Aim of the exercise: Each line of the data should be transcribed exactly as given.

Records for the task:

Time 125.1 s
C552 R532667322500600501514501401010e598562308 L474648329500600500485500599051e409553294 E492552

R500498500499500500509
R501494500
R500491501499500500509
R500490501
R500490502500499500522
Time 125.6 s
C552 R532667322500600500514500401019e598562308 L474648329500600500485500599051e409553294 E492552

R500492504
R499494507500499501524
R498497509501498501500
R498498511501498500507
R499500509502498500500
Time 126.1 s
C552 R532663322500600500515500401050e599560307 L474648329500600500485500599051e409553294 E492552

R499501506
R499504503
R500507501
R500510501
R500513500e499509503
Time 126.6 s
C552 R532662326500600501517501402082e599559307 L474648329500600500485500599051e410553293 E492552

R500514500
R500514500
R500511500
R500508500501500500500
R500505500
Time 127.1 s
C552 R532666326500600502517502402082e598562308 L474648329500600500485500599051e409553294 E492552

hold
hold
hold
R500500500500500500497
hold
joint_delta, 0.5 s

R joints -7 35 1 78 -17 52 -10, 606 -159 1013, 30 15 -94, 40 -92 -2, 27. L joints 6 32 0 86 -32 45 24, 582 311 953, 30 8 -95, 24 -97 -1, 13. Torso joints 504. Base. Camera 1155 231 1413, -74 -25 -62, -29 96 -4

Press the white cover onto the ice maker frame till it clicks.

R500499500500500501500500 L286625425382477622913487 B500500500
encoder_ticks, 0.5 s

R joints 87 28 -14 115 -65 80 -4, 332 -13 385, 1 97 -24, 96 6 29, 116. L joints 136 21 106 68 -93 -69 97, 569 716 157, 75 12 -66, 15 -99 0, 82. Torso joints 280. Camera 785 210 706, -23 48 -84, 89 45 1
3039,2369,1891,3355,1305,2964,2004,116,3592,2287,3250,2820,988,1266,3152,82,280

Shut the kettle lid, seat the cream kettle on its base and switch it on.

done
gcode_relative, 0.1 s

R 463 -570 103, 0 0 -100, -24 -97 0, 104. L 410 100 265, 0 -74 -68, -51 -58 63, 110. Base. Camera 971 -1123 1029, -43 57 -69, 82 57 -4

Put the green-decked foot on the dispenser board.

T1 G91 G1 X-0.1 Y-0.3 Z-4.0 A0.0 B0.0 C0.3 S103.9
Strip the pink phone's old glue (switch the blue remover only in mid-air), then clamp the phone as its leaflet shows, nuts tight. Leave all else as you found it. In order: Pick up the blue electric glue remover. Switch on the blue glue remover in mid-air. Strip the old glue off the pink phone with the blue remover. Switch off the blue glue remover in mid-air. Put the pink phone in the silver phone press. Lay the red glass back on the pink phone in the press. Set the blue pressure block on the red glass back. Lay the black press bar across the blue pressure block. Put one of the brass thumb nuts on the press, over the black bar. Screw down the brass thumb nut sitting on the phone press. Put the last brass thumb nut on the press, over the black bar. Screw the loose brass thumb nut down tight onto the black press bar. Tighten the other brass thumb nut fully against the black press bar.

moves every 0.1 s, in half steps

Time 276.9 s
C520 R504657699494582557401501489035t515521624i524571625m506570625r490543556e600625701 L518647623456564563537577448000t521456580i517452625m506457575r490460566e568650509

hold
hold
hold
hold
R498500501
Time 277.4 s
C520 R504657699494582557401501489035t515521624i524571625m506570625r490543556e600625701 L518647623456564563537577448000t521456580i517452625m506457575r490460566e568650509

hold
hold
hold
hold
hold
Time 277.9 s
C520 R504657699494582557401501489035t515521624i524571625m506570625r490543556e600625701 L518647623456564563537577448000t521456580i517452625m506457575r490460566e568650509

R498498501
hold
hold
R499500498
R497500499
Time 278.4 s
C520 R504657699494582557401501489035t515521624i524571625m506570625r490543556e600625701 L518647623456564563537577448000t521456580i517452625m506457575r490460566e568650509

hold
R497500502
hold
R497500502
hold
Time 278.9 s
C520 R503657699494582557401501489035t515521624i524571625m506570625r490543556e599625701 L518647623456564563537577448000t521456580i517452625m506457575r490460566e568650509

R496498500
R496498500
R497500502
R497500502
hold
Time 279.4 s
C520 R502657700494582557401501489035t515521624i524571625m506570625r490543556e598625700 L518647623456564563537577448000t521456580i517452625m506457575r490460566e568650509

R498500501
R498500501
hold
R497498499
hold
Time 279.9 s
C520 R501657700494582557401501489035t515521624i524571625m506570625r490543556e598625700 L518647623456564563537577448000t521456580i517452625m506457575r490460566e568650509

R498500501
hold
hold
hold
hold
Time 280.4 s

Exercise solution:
Time 125.1 s
C552 R532667322500600501514501401010e598562308 L474648329500600500485500599051e409553294 E492552

R500498500499500500509
R501494500
R500491501499500500509
R500490501
R500490502500499500522
Time 125.6 s
C552 R532667322500600500514500401019e598562308 L474648329500600500485500599051e409553294 E492552

R500492504
R499494507500499501524
R498497509501498501500
R498498511501498500507
R499500509502498500500
Time 126.1 s
C552 R532663322500600500515500401050e599560307 L474648329500600500485500599051e409553294 E492552

R499501506
R499504503
R500507501
R500510501
R500513500e499509503
Time 126.6 s
C552 R532662326500600501517501402082e599559307 L474648329500600500485500599051e410553293 E492552

R500514500
R500514500
R500511500
R500508500501500500500
R500505500
Time 127.1 s
C552 R532666326500600502517502402082e598562308 L474648329500600500485500599051e409553294 E492552

hold
hold
hold
R500500500500500500497
hold
joint_delta, 0.5 s

R joints -7 35 1 78 -17 52 -10, 606 -159 1013, 30 15 -94, 40 -92 -2, 27. L joints 6 32 0 86 -32 45 24, 582 311 953, 30 8 -95, 24 -97 -1, 13. Torso joints 504. Base. Camera 1155 231 1413, -74 -25 -62, -29 96 -4

Press the white cover onto the ice maker frame till it clicks.

R500499500500500501500500 L286625425382477622913487 B500500500
encoder_ticks, 0.5 s

R joints 87 28 -14 115 -65 80 -4, 332 -13 385, 1 97 -24, 96 6 29, 116. L joints 136 21 106 68 -93 -69 97, 569 716 157, 75 12 -66, 15 -99 0, 82. Torso joints 280. Camera 785 210 706, -23 48 -84, 89 45 1
3039,2369,1891,3355,1305,2964,2004,116,3592,2287,3250,2820,988,1266,3152,82,280

Shut the kettle lid, seat the cream kettle on its base and switch it on.

done
gcode_relative, 0.1 s

R 463 -570 103, 0 0 -100, -24 -97 0, 104. L 410 100 265, 0 -74 -68, -51 -58 63, 110. Base. Camera 971 -1123 1029, -43 57 -69, 82 57 -4

Put the green-decked foot on the dispenser board.

T1 G91 G1 X-0.1 Y-0.3 Z-4.0 A0.0 B0.0 C0.3 S103.9
Strip the pink phone's old glue (switch the blue remover only in mid-air), then clamp the phone as its leaflet shows, nuts tight. Leave all else as you found it. In order: Pick up the blue electric glue remover. Switch on the blue glue remover in mid-air. Strip the old glue off the pink phone with the blue remover. Switch off the blue glue remover in mid-air. Put the pink phone in the silver phone press. Lay the red glass back on the pink phone in the press. Set the blue pressure block on the red glass back. Lay the black press bar across the blue pressure block. Put one of the brass thumb nuts on the press, over the black bar. Screw down the brass thumb nut sitting on the phone press. Put the last brass thumb nut on the press, over the black bar. Screw the loose brass thumb nut down tight onto the black press bar. Tighten the other brass thumb nut fully against the black press bar.

moves every 0.1 s, in half steps

Time 276.9 s
C520 R504657699494582557401501489035t515521624i524571625m506570625r490543556e600625701 L518647623456564563537577448000t521456580i517452625m506457575r490460566e568650509

hold
hold
hold
hold
R498500501
Time 277.4 s
C520 R504657699494582557401501489035t515521624i524571625m506570625r490543556e600625701 L518647623456564563537577448000t521456580i517452625m506457575r490460566e568650509

hold
hold
hold
hold
hold
Time 277.9 s
C520 R504657699494582557401501489035t515521624i524571625m506570625r490543556e600625701 L518647623456564563537577448000t521456580i517452625m506457575r490460566e568650509

R498498501
hold
hold
R499500498
R497500499
Time 278.4 s
C520 R504657699494582557401501489035t515521624i524571625m506570625r490543556e600625701 L518647623456564563537577448000t521456580i517452625m506457575r490460566e568650509

hold
R497500502
hold
R497500502
hold
Time 278.9 s
C520 R503657699494582557401501489035t515521624i524571625m506570625r490543556e599625701 L518647623456564563537577448000t521456580i517452625m506457575r490460566e568650509

R496498500
R496498500
R497500502
R497500502
hold
Time 279.4 s
C520 R502657700494582557401501489035t515521624i524571625m506570625r490543556e598625700 L518647623456564563537577448000t521456580i517452625m506457575r490460566e568650509

R498500501
R498500501
hold
R497498499
hold
Time 279.9 s
C520 R501657700494582557401501489035t515521624i524571625m506570625r490543556e598625700 L518647623456564563537577448000t521456580i517452625m506457575r490460566e568650509

R498500501
hold
hold
hold
hold
Time 280.4 s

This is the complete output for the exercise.